Bug #18339

Updated by Tom Clegg 2 months ago

Customer reported problem in which a large number of projects, which had been trashed two weeks previously, became eligible for deletion all at once, and the resulting sweep processes crushed the database.

# If the last sweep hasn't finished, currently it starts a new, overlapping sweep operation. Instead, it should probably do something like try to take a lock (perhaps by on a empty, special-purpose table), and then if it can't acquire the lock, don't do anything (it checks the sweep task periodically, so it'll eventually run again when lock is no longer held).
# The default value for TrashSweepInterval is 60s. Deleting trashed projects is a very low priority process, so the default interval could be much lower (eg 5m or 15m or 60m)
# The delete operations should run in a transaction, to reduce overhead from auto-commit. Although, if it takes any locks they will be held for the duration of the transaction.
# Destroying a group also destroys any permission links pointing to it.

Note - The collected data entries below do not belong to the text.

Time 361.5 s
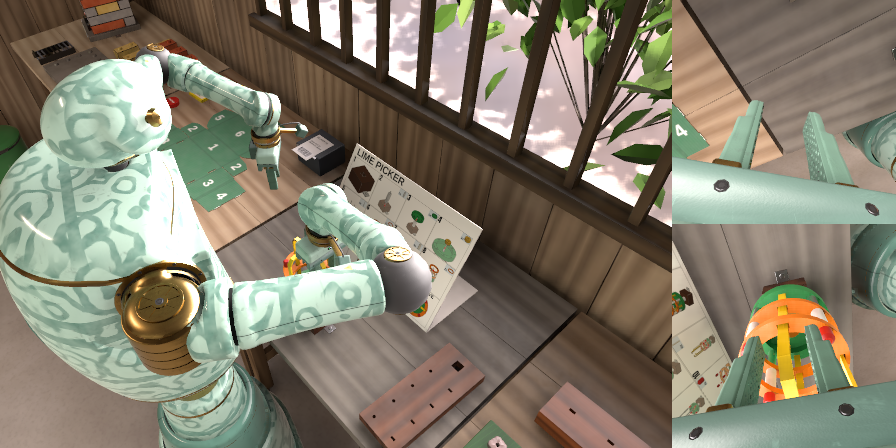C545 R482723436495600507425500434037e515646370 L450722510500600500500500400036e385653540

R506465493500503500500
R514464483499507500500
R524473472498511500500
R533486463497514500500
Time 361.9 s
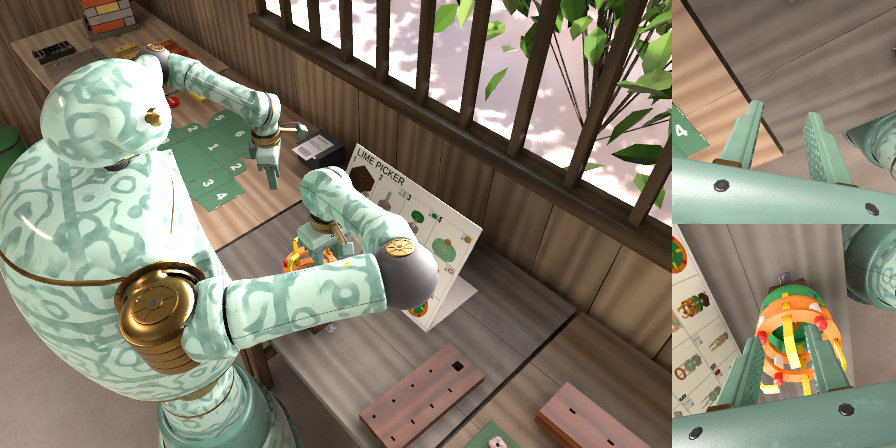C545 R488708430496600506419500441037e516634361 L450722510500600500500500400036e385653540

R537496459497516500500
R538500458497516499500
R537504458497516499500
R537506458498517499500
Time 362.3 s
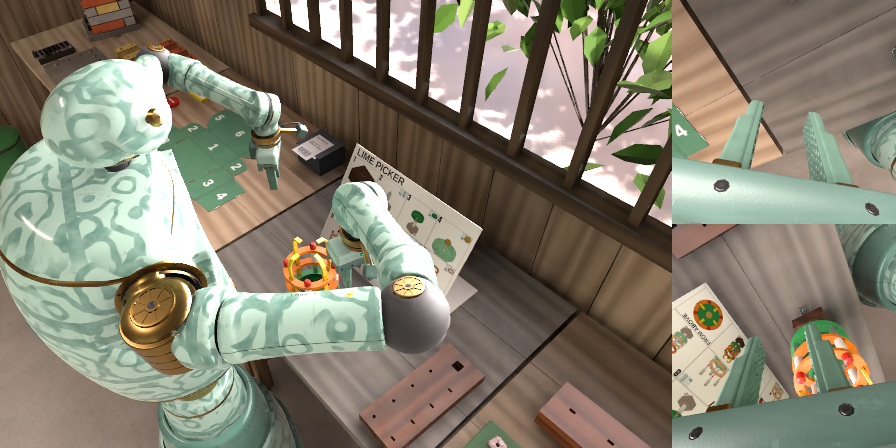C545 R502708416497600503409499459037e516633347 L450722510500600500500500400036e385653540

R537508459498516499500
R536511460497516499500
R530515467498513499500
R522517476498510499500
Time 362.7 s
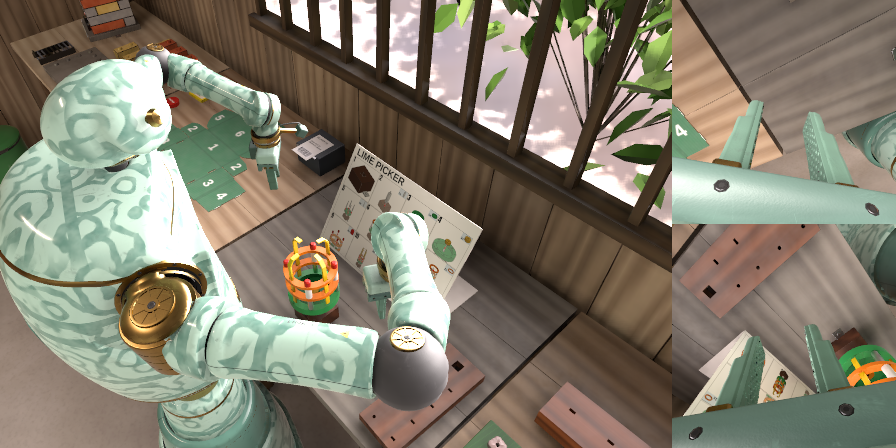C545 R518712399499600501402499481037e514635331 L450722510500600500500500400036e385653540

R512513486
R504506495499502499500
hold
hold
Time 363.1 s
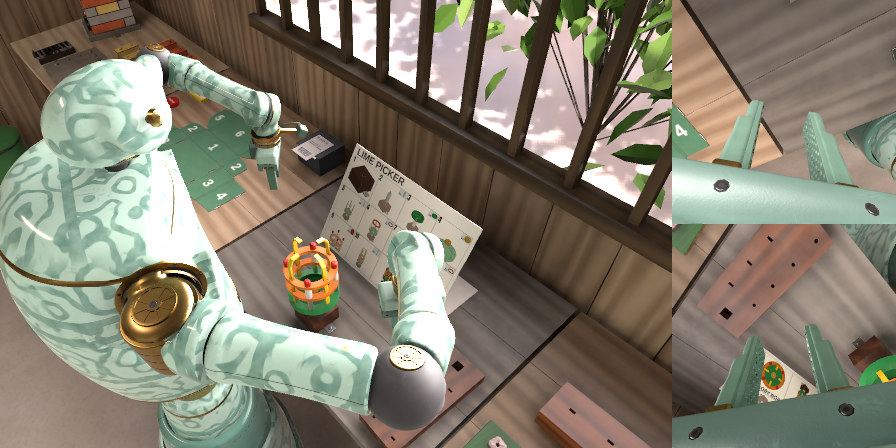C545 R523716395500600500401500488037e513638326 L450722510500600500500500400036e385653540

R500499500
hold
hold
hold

Ruby on Rails is running the before_destroy hook for the permission link, which does an update_permissions operation, which takes the table lock on materialized_permissions. We can set @Thread.current[:suppress_update_permissions] = true@ to prevent permissions from being recomputed, we just need to be confident that direct updates to the permission table are correct.

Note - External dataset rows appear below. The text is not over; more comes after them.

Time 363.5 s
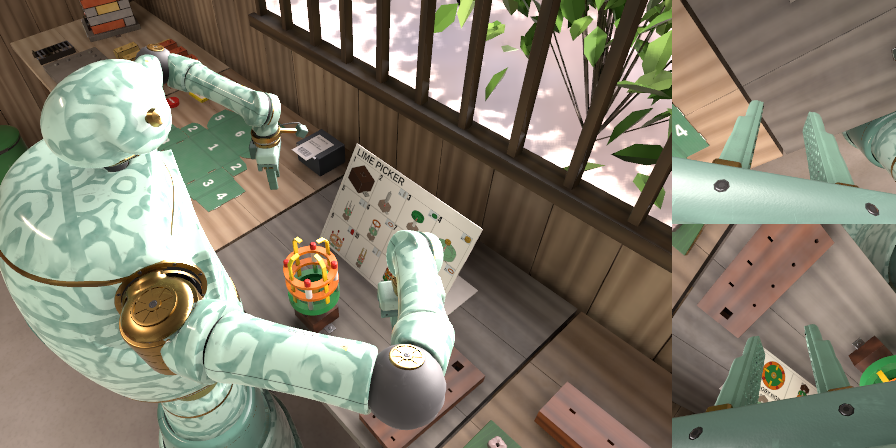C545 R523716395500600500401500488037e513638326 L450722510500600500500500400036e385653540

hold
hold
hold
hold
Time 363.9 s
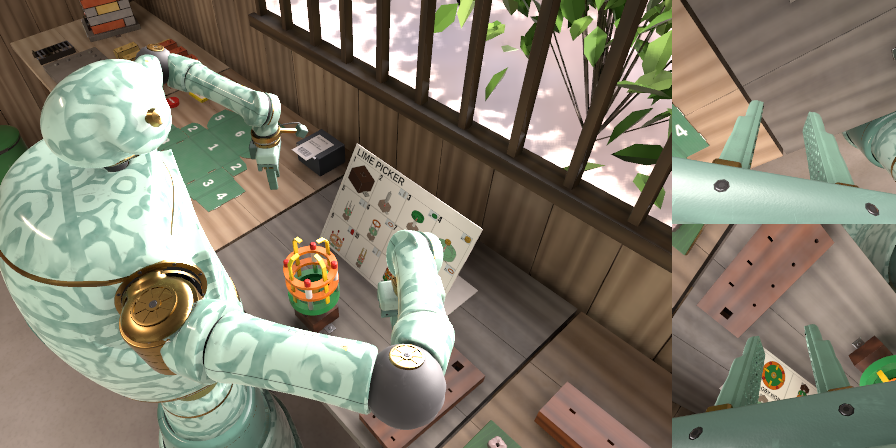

side Q: how does should trash interact with 'role' groups? It appears a trashed 'role' group continues to be traversed for permissions until it is actually deleted from the system. Consider whether trashing a role group should either (a) not be allowed if there are outgoing permissions, (b) the operation of putting it in the trash should also delete all the outgoing permissions, or (c) the concept of trash doesn't apply to the role group, and it is always deleted immediately.